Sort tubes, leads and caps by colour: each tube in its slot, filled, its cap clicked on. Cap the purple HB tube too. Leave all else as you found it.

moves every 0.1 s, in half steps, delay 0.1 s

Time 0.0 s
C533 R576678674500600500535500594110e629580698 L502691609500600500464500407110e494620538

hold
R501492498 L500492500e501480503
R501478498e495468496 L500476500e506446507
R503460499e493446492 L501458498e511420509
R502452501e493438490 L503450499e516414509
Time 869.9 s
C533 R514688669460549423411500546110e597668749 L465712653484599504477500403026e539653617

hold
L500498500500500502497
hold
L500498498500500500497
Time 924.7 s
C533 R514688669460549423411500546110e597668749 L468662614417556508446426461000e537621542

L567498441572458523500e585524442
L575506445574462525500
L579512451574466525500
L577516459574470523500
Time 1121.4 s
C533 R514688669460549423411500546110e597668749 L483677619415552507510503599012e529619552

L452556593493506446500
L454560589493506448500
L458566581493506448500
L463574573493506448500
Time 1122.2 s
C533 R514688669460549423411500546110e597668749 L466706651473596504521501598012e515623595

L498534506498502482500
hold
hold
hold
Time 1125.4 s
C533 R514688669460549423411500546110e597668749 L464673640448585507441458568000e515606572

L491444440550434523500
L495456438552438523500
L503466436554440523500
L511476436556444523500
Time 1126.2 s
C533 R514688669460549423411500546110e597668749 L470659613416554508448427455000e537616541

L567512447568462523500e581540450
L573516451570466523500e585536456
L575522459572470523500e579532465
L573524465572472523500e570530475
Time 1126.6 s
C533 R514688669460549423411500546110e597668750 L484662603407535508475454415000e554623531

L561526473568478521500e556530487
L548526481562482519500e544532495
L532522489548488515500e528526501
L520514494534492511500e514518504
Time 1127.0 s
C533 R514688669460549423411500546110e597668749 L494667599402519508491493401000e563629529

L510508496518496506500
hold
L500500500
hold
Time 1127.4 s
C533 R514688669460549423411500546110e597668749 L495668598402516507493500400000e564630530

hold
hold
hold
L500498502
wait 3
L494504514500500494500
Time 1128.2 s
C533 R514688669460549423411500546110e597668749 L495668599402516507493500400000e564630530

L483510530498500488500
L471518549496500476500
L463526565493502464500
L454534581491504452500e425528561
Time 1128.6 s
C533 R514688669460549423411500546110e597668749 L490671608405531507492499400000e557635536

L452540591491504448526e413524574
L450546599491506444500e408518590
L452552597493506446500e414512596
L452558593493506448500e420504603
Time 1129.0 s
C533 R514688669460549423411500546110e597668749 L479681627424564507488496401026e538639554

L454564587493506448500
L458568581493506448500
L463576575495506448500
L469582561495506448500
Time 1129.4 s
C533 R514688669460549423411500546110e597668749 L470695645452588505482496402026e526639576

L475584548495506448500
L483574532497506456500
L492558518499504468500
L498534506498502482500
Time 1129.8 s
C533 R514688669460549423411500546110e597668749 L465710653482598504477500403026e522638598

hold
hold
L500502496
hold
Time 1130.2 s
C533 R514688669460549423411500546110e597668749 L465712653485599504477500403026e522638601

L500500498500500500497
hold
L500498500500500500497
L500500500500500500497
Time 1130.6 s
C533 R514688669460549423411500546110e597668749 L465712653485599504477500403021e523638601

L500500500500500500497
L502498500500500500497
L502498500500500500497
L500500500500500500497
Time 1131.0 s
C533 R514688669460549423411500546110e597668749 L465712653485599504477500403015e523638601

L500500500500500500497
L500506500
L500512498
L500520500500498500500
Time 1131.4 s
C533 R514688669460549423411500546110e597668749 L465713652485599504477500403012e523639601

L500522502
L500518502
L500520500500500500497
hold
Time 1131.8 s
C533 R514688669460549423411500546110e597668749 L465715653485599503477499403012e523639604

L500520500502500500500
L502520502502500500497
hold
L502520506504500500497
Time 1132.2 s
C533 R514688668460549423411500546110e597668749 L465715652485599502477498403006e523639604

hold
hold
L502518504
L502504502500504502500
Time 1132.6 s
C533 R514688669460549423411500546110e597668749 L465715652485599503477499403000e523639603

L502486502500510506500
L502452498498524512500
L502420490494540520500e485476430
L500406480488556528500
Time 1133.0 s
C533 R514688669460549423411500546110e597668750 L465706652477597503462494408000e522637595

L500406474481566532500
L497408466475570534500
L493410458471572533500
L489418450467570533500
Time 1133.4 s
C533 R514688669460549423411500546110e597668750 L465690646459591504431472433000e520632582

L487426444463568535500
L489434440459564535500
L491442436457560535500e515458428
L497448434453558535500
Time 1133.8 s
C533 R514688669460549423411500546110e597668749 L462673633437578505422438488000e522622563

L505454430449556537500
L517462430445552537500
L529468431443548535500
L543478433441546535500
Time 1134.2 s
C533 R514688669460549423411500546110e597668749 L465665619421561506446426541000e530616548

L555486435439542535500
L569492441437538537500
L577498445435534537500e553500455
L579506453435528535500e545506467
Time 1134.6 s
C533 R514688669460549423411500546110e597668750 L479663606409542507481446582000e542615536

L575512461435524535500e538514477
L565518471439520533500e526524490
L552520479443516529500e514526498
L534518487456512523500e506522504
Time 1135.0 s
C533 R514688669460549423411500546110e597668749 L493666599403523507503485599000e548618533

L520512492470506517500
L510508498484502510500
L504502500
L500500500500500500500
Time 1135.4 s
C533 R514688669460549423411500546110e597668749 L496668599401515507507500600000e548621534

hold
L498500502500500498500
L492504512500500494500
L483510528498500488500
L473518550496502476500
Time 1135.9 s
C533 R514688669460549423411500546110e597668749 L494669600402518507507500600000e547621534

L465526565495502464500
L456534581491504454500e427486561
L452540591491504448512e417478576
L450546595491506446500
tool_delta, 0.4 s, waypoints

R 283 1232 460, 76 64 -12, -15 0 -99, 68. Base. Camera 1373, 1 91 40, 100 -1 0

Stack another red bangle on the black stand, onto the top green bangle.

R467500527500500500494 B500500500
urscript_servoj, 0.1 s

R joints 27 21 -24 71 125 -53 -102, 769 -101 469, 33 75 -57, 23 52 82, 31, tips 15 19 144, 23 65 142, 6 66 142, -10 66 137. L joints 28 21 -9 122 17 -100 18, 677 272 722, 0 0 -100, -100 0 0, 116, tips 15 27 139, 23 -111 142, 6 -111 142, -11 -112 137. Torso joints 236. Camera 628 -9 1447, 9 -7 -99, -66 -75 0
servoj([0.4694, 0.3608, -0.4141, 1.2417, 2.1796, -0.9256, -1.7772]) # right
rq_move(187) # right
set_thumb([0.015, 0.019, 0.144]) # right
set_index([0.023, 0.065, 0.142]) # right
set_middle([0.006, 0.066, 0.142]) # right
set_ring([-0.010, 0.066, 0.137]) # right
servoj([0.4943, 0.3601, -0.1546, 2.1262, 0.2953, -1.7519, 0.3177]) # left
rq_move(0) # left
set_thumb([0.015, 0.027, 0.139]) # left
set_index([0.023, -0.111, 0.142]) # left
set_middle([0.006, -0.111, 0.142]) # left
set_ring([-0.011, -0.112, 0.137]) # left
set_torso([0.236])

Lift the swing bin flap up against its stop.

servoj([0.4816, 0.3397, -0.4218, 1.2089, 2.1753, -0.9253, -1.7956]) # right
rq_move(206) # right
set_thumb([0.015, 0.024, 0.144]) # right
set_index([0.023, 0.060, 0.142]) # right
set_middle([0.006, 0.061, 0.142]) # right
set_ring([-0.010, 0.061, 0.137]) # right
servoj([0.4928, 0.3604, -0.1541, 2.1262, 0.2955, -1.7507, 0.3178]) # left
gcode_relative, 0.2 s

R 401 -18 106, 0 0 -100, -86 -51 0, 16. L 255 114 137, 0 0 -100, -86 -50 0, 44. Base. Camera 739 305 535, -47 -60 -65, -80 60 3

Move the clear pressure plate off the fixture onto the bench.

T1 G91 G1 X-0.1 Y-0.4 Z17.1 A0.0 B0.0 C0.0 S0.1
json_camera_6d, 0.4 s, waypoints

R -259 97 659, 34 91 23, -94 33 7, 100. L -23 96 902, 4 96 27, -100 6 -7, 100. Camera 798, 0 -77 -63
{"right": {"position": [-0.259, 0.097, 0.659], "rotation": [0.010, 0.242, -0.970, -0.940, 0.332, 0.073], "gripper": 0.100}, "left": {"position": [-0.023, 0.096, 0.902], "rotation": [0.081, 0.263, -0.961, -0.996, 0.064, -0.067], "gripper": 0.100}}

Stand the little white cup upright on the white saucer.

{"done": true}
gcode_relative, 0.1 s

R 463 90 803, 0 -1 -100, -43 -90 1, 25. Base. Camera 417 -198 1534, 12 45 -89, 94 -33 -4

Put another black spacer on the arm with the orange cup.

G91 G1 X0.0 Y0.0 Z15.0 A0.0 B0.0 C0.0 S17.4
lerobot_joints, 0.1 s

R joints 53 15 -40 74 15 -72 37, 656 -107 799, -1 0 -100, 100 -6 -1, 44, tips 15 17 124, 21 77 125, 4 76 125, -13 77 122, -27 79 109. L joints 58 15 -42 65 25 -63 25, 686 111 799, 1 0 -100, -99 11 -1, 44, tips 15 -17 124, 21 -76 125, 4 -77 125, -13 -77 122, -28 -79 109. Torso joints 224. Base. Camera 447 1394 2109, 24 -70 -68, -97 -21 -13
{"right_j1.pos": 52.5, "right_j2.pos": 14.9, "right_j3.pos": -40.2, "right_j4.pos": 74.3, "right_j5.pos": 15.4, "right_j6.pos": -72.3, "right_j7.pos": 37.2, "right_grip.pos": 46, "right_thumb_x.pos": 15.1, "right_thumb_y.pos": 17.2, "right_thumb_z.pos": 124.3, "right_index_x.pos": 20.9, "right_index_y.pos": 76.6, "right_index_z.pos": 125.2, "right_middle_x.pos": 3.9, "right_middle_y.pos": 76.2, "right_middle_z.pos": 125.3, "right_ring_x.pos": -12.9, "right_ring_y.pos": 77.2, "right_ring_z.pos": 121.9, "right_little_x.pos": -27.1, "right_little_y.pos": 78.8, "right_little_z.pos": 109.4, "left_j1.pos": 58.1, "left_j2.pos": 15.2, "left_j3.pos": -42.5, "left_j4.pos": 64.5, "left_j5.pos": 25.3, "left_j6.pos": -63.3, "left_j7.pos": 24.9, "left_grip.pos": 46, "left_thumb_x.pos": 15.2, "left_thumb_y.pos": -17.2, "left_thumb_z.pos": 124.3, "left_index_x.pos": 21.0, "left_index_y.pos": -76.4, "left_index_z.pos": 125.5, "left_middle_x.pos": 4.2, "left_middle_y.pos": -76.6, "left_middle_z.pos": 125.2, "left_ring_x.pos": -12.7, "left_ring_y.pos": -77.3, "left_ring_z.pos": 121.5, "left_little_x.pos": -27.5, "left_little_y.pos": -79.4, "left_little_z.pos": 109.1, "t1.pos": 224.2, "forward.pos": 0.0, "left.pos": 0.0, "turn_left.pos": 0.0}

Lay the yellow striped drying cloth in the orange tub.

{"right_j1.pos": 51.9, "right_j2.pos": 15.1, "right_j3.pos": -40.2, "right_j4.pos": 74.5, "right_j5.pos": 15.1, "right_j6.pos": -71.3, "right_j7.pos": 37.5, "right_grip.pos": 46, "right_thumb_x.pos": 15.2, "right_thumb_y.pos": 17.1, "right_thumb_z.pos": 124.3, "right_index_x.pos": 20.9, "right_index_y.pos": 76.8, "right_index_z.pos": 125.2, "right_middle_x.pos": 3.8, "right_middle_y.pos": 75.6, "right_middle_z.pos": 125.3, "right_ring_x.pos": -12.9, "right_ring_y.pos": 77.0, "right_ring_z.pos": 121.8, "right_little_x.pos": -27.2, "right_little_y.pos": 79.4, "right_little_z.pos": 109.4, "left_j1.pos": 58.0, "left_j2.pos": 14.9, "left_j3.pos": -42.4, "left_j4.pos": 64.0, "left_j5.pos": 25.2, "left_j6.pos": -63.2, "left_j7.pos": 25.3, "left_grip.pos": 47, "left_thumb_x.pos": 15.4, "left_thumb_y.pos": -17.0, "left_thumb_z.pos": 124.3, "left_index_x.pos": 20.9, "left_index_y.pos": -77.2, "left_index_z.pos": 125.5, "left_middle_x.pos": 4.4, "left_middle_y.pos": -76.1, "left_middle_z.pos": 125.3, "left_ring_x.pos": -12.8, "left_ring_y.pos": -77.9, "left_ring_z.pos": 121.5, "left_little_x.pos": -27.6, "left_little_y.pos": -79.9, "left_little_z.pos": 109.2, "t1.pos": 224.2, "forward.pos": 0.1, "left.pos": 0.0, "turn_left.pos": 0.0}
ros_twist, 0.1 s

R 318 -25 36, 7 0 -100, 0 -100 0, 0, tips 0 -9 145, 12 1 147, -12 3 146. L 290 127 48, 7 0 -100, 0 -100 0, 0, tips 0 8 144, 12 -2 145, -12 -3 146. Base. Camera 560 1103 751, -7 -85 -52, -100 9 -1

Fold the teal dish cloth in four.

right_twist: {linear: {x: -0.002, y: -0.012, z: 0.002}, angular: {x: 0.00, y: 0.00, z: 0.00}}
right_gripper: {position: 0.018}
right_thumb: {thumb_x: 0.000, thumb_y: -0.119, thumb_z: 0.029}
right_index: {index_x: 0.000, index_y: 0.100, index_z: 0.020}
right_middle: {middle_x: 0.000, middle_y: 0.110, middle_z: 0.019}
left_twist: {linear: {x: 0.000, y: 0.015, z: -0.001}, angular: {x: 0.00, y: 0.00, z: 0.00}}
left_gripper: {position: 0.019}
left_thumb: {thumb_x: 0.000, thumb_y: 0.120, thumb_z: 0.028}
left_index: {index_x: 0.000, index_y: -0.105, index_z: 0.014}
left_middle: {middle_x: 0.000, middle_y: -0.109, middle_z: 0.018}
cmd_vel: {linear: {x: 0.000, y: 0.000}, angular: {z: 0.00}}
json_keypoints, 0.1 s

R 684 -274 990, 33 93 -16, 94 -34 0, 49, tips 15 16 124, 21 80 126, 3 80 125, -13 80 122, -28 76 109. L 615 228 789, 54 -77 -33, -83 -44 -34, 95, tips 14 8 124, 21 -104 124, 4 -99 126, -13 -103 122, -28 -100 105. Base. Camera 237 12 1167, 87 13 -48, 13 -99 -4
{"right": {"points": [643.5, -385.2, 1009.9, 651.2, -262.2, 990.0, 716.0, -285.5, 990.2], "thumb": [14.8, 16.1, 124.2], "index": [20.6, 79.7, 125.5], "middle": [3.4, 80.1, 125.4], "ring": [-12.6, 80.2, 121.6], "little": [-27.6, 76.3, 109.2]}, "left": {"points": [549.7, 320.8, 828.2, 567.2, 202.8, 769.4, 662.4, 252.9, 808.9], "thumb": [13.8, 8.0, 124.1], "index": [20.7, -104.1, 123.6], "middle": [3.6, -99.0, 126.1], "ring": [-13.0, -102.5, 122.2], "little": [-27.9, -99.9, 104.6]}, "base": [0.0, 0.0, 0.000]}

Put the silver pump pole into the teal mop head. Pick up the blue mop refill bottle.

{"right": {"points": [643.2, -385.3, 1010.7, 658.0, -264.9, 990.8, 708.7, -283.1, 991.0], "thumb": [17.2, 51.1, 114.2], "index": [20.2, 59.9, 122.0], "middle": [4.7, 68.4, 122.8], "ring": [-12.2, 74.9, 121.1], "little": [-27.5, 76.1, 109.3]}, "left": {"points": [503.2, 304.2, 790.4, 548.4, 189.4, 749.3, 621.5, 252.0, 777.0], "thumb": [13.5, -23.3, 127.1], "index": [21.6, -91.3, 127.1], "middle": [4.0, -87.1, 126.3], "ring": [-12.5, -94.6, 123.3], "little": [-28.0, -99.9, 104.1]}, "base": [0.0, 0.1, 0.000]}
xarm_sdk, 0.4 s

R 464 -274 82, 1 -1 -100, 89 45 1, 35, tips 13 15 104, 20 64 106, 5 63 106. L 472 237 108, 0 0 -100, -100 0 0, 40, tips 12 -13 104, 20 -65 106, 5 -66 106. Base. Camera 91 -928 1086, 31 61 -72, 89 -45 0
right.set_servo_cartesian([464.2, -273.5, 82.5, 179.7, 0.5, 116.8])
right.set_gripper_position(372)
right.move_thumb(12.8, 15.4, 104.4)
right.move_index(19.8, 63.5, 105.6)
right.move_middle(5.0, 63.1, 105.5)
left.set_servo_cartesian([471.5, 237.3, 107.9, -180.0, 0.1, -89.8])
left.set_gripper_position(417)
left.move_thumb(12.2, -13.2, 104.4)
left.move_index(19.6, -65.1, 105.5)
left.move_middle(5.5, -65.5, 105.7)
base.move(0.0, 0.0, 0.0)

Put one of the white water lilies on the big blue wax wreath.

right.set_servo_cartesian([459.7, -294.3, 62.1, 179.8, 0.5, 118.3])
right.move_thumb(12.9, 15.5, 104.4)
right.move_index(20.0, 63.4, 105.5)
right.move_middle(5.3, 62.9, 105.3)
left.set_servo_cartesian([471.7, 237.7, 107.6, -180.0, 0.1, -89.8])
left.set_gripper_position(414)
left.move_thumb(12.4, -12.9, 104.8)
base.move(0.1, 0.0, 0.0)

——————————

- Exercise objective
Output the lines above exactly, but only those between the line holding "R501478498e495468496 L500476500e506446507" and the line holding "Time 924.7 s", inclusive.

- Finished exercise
R501478498e495468496 L500476500e506446507
R503460499e493446492 L501458498e511420509
R502452501e493438490 L503450499e516414509
Time 869.9 s
C533 R514688669460549423411500546110e597668749 L465712653484599504477500403026e539653617

hold
L500498500500500502497
hold
L500498498500500500497
Time 924.7 s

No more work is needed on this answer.